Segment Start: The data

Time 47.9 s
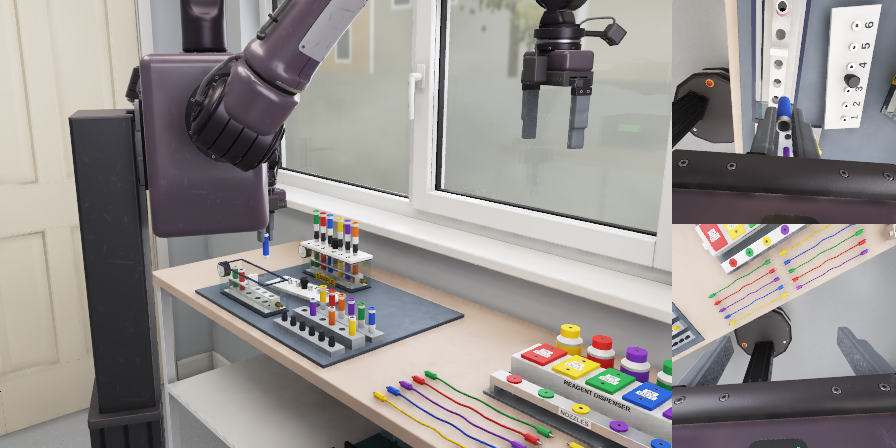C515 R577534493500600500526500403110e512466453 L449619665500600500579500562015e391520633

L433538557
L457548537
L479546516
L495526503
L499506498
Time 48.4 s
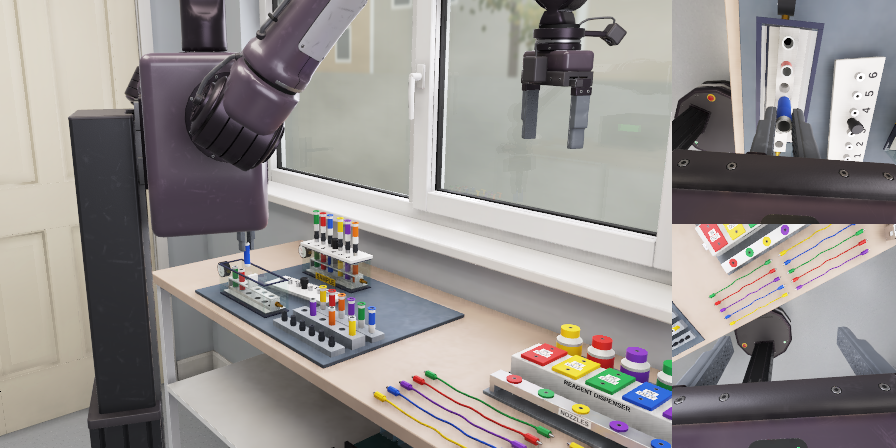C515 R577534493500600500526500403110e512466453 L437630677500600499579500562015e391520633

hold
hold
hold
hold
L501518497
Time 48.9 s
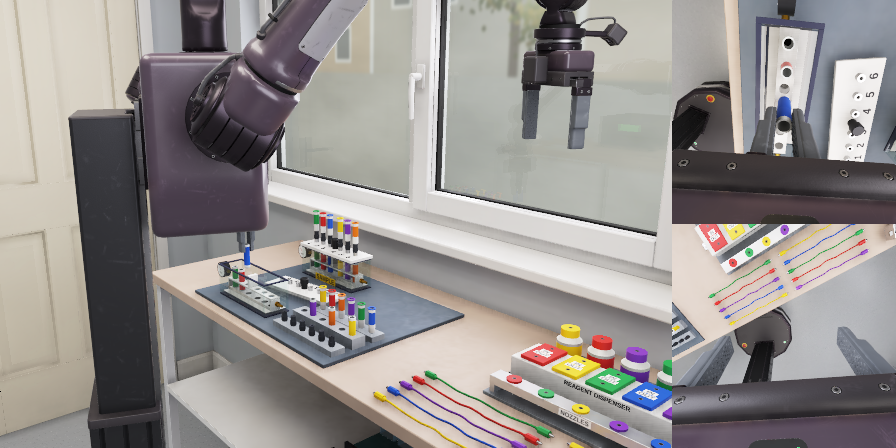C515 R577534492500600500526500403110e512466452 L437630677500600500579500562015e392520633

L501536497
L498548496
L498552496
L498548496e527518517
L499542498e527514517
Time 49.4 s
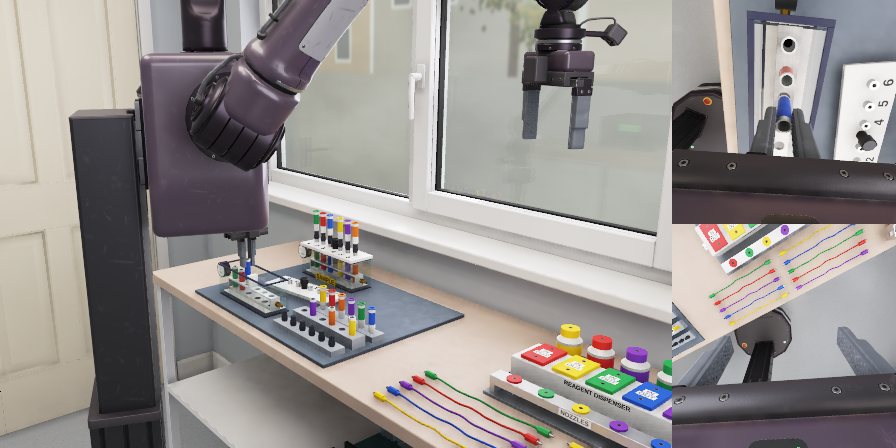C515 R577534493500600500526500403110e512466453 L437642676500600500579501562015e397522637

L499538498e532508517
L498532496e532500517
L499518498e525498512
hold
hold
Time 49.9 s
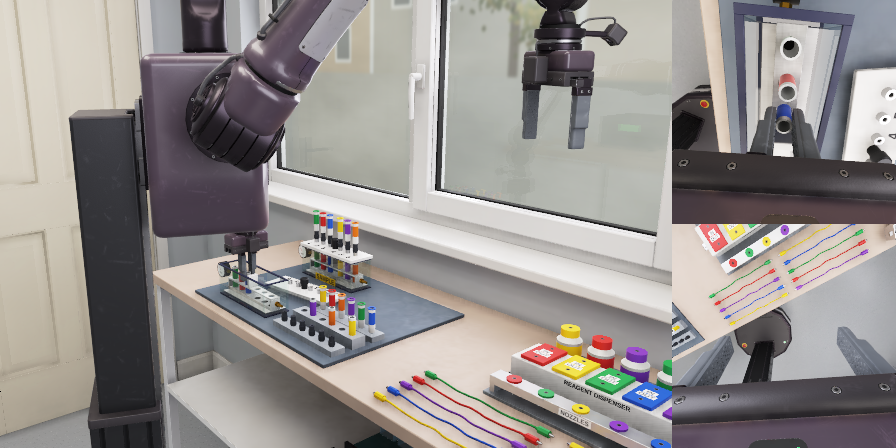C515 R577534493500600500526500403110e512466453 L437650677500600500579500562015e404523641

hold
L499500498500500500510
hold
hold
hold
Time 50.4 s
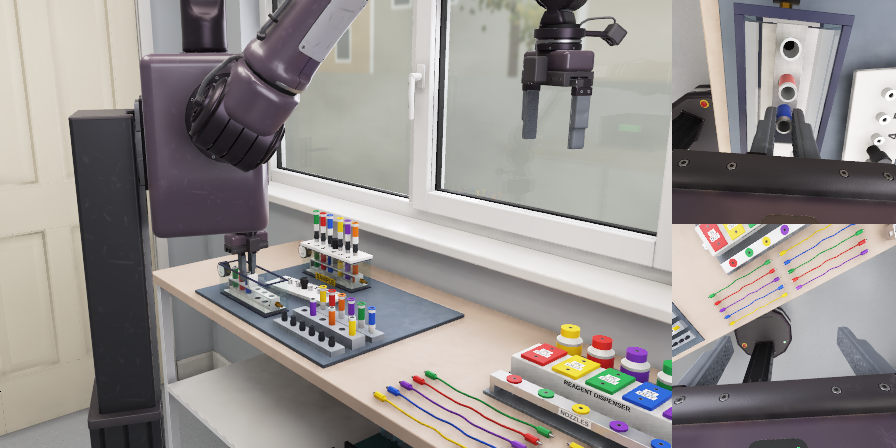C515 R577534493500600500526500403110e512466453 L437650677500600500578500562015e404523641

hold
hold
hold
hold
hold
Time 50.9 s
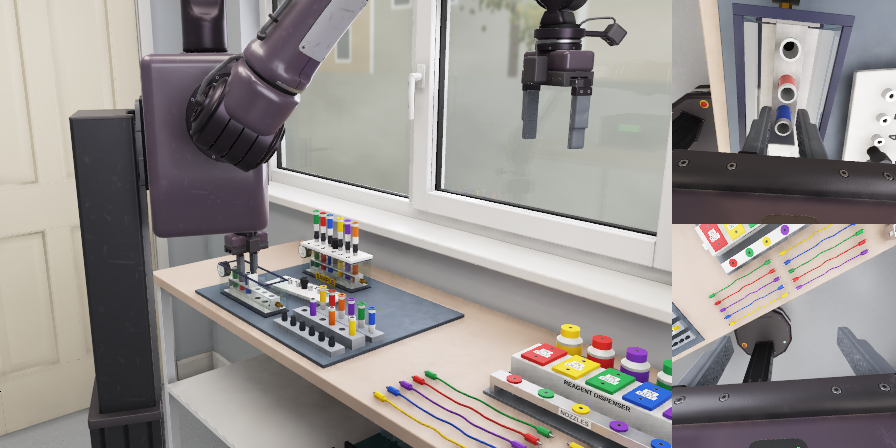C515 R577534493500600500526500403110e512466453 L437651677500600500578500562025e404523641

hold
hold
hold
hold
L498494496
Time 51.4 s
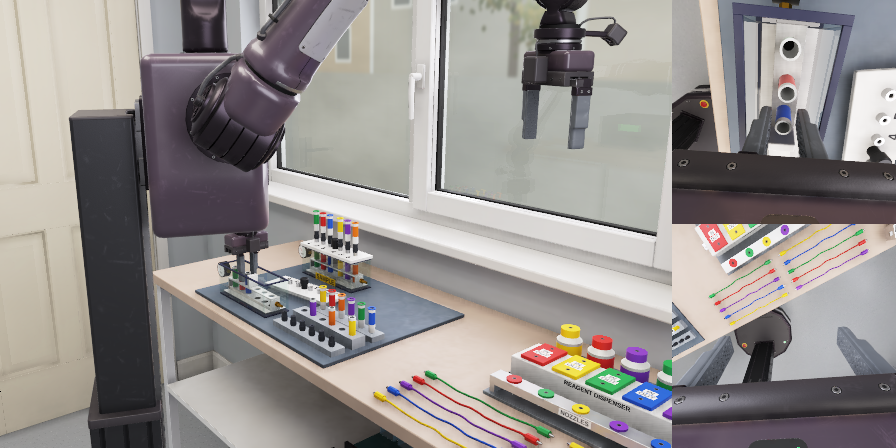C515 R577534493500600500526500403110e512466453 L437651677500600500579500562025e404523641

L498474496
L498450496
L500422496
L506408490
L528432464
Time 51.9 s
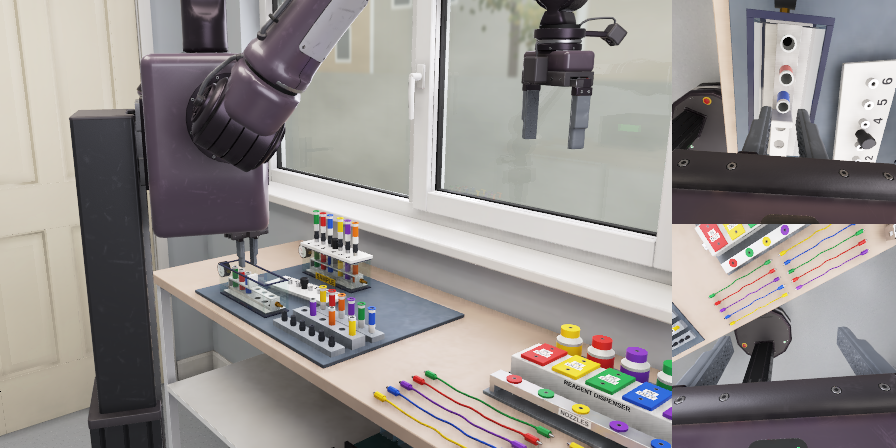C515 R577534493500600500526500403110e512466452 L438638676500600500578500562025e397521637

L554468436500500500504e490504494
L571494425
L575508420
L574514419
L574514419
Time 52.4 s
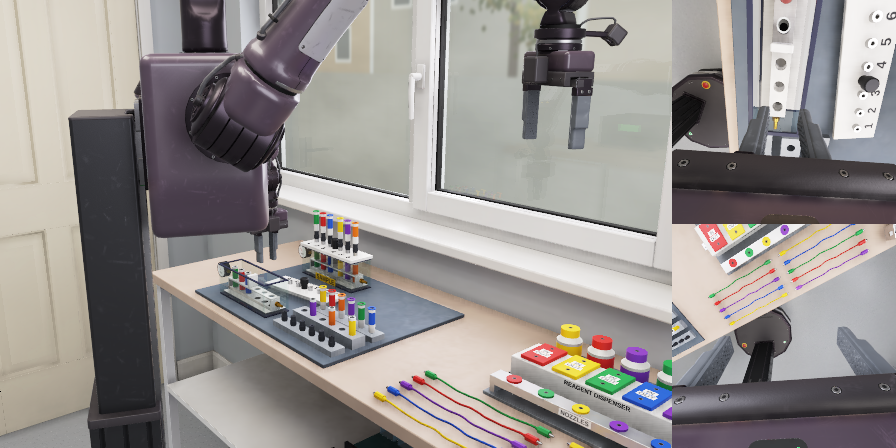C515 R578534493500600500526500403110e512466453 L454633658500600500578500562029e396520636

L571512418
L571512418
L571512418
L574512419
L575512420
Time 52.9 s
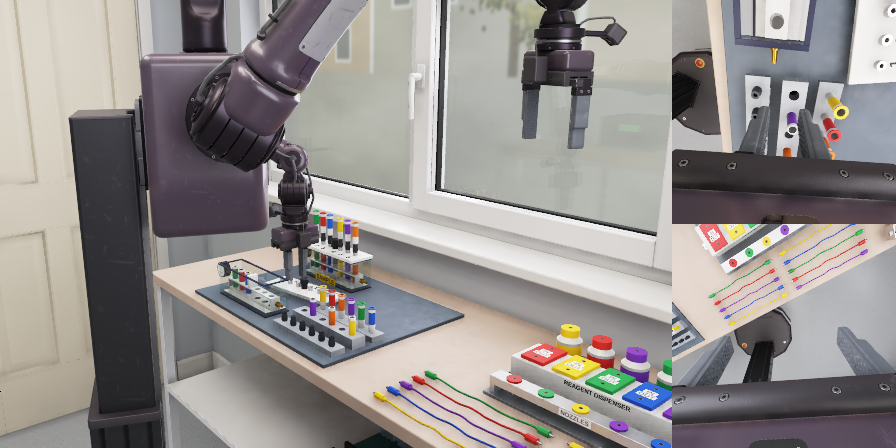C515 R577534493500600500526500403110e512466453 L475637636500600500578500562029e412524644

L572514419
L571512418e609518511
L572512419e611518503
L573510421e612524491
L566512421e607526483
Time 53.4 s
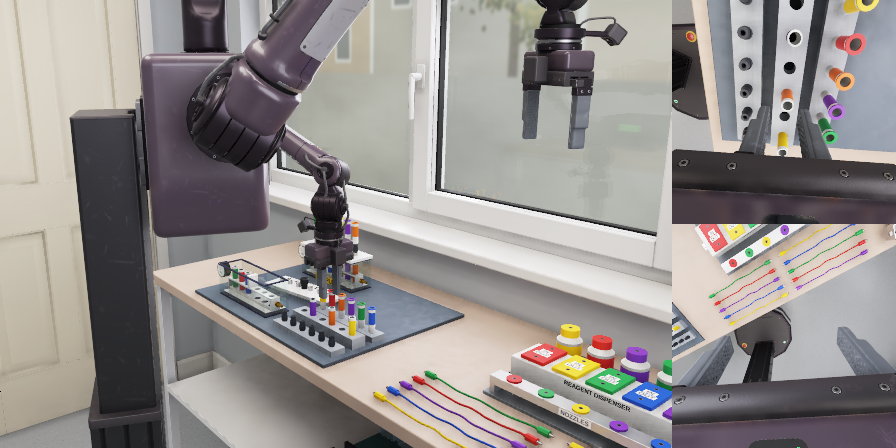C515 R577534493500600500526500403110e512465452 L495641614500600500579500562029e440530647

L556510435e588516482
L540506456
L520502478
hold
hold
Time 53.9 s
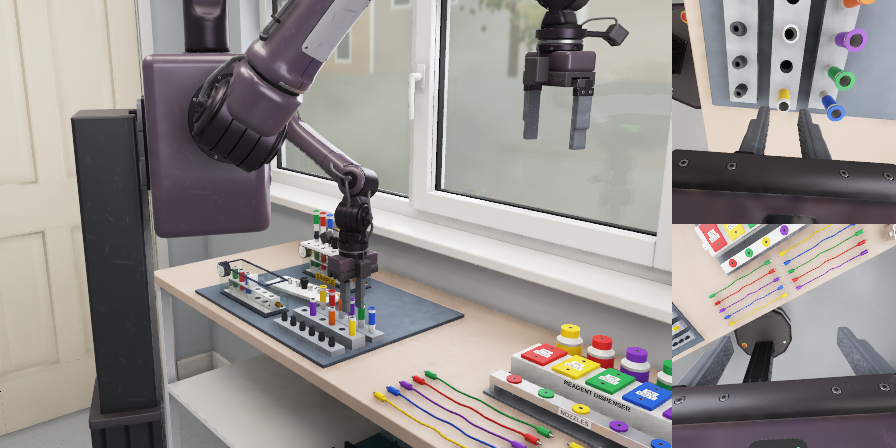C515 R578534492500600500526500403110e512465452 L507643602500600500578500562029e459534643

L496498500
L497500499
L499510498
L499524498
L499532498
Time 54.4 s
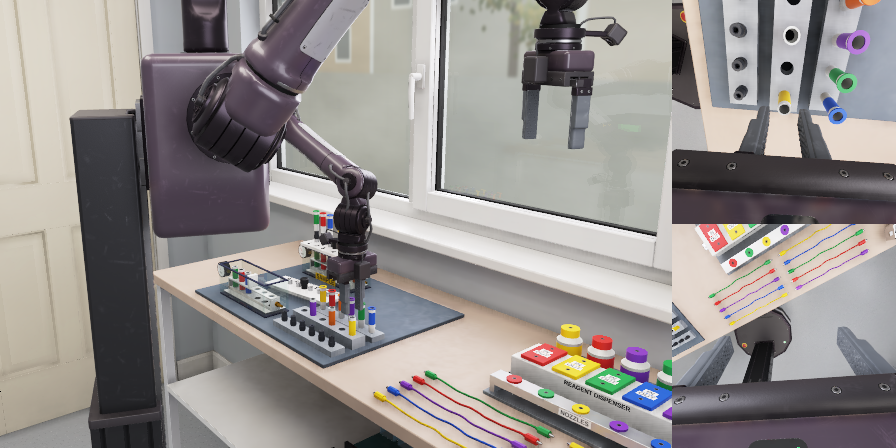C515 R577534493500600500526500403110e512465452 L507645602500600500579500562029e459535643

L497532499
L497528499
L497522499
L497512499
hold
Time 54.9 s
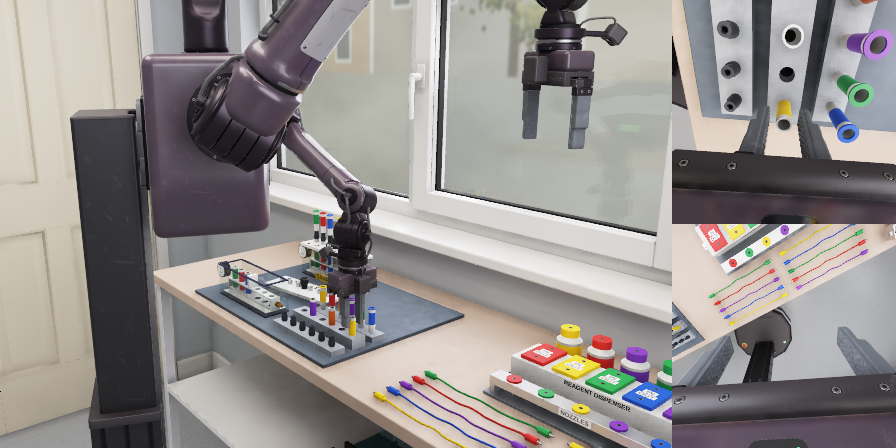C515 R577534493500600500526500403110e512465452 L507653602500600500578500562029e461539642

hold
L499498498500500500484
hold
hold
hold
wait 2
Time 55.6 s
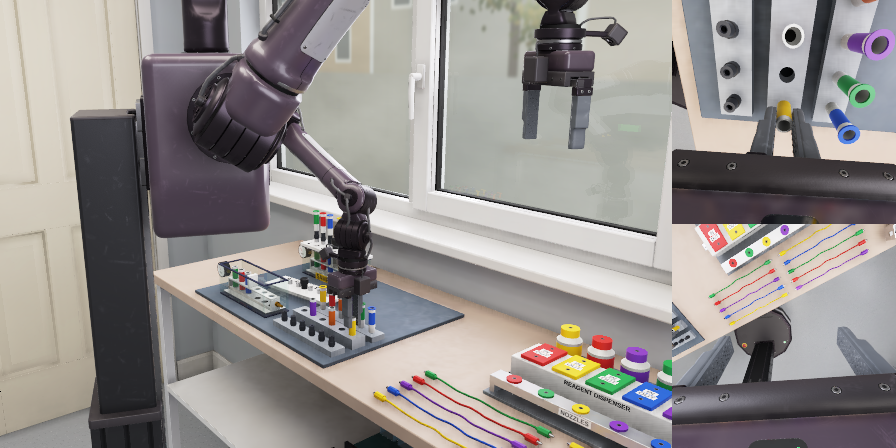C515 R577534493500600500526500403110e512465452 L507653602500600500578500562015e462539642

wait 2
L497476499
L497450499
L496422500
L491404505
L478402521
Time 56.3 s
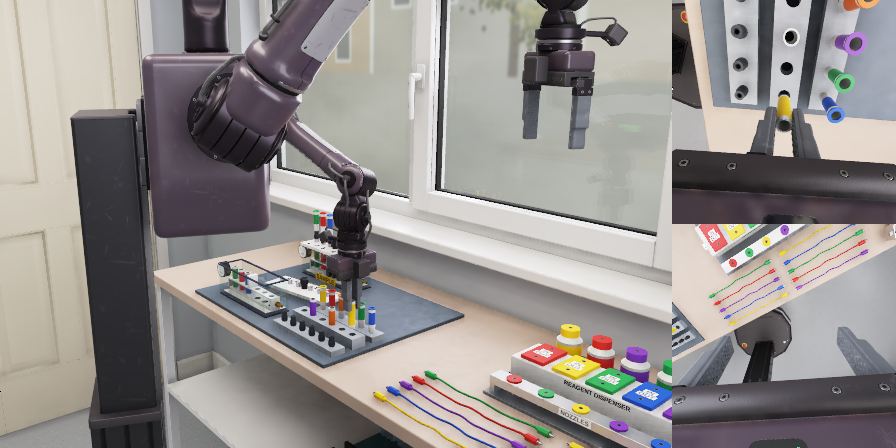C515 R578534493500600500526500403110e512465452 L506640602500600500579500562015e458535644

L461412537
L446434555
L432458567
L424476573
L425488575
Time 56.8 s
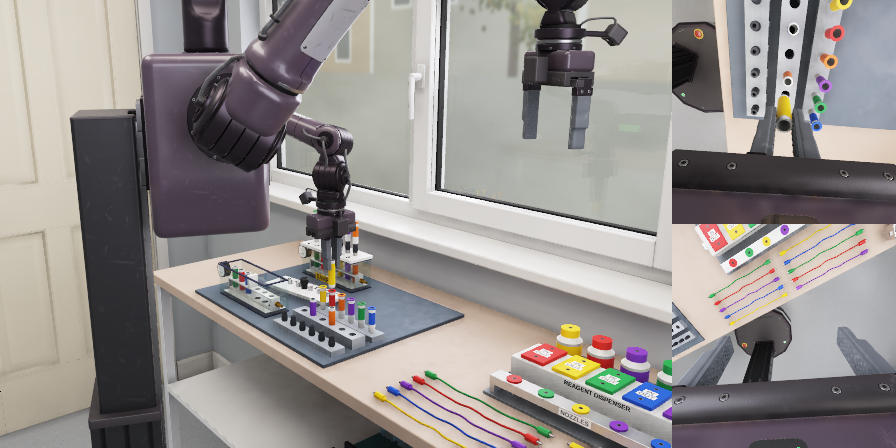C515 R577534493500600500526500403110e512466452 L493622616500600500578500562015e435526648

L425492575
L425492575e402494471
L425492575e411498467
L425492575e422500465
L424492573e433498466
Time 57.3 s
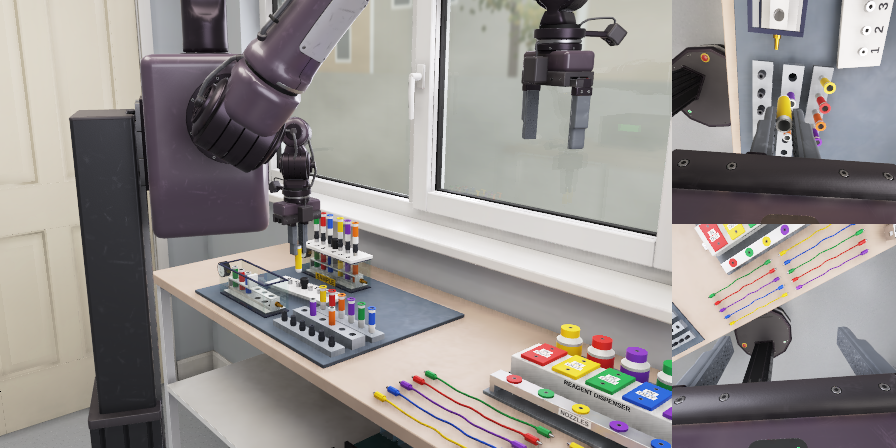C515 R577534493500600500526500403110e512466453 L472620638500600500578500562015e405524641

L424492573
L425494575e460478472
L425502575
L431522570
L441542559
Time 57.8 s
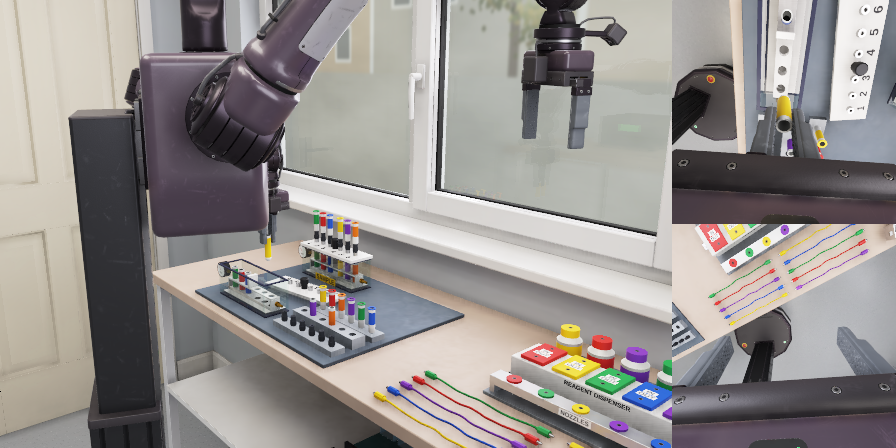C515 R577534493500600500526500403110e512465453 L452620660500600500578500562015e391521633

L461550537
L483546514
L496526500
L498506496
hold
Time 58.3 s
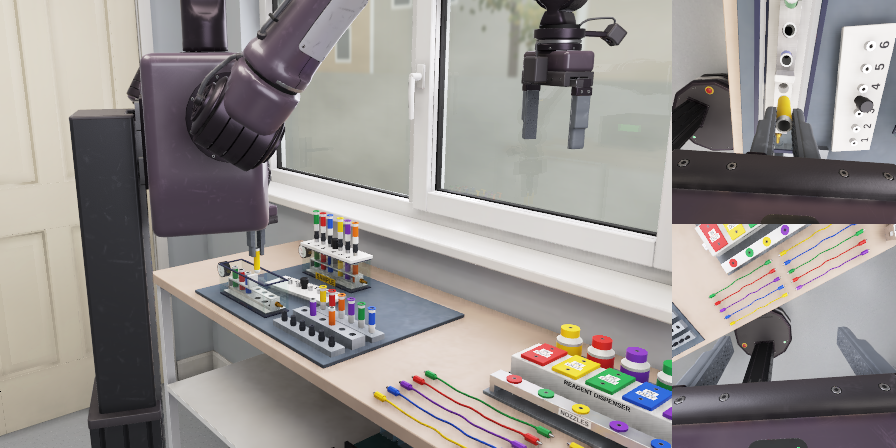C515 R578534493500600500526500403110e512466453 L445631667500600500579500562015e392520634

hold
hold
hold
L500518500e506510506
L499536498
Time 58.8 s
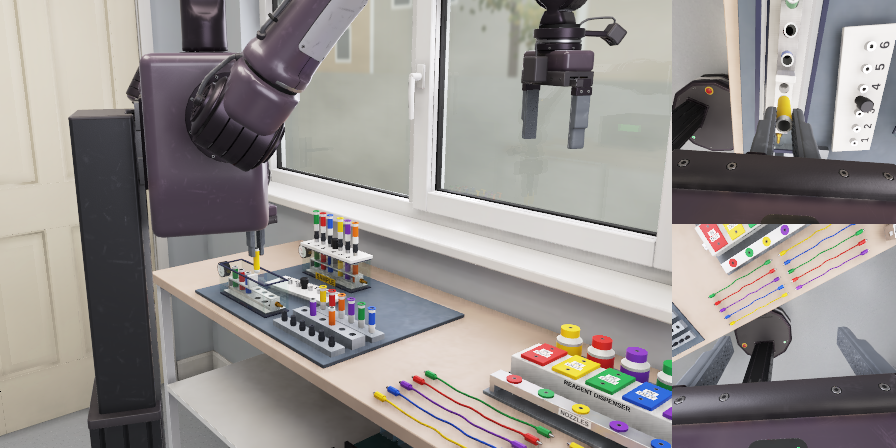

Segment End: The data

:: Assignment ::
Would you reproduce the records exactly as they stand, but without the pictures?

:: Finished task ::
Time 47.9 s
C515 R577534493500600500526500403110e512466453 L449619665500600500579500562015e391520633

L433538557
L457548537
L479546516
L495526503
L499506498
Time 48.4 s
C515 R577534493500600500526500403110e512466453 L437630677500600499579500562015e391520633

hold
hold
hold
hold
L501518497
Time 48.9 s
C515 R577534492500600500526500403110e512466452 L437630677500600500579500562015e392520633

L501536497
L498548496
L498552496
L498548496e527518517
L499542498e527514517
Time 49.4 s
C515 R577534493500600500526500403110e512466453 L437642676500600500579501562015e397522637

L499538498e532508517
L498532496e532500517
L499518498e525498512
hold
hold
Time 49.9 s
C515 R577534493500600500526500403110e512466453 L437650677500600500579500562015e404523641

hold
L499500498500500500510
hold
hold
hold
Time 50.4 s
C515 R577534493500600500526500403110e512466453 L437650677500600500578500562015e404523641

hold
hold
hold
hold
hold
Time 50.9 s
C515 R577534493500600500526500403110e512466453 L437651677500600500578500562025e404523641

hold
hold
hold
hold
L498494496
Time 51.4 s
C515 R577534493500600500526500403110e512466453 L437651677500600500579500562025e404523641

L498474496
L498450496
L500422496
L506408490
L528432464
Time 51.9 s
C515 R577534493500600500526500403110e512466452 L438638676500600500578500562025e397521637

L554468436500500500504e490504494
L571494425
L575508420
L574514419
L574514419
Time 52.4 s
C515 R578534493500600500526500403110e512466453 L454633658500600500578500562029e396520636

L571512418
L571512418
L571512418
L574512419
L575512420
Time 52.9 s
C515 R577534493500600500526500403110e512466453 L475637636500600500578500562029e412524644

L572514419
L571512418e609518511
L572512419e611518503
L573510421e612524491
L566512421e607526483
Time 53.4 s
C515 R577534493500600500526500403110e512465452 L495641614500600500579500562029e440530647

L556510435e588516482
L540506456
L520502478
hold
hold
Time 53.9 s
C515 R578534492500600500526500403110e512465452 L507643602500600500578500562029e459534643

L496498500
L497500499
L499510498
L499524498
L499532498
Time 54.4 s
C515 R577534493500600500526500403110e512465452 L507645602500600500579500562029e459535643

L497532499
L497528499
L497522499
L497512499
hold
Time 54.9 s
C515 R577534493500600500526500403110e512465452 L507653602500600500578500562029e461539642

hold
L499498498500500500484
hold
hold
hold
wait 2
Time 55.6 s
C515 R577534493500600500526500403110e512465452 L507653602500600500578500562015e462539642

wait 2
L497476499
L497450499
L496422500
L491404505
L478402521
Time 56.3 s
C515 R578534493500600500526500403110e512465452 L506640602500600500579500562015e458535644

L461412537
L446434555
L432458567
L424476573
L425488575
Time 56.8 s
C515 R577534493500600500526500403110e512466452 L493622616500600500578500562015e435526648

L425492575
L425492575e402494471
L425492575e411498467
L425492575e422500465
L424492573e433498466
Time 57.3 s
C515 R577534493500600500526500403110e512466453 L472620638500600500578500562015e405524641

L424492573
L425494575e460478472
L425502575
L431522570
L441542559
Time 57.8 s
C515 R577534493500600500526500403110e512465453 L452620660500600500578500562015e391521633

L461550537
L483546514
L496526500
L498506496
hold
Time 58.3 s
C515 R578534493500600500526500403110e512466453 L445631667500600500579500562015e392520634

hold
hold
hold
L500518500e506510506
L499536498
Time 58.8 s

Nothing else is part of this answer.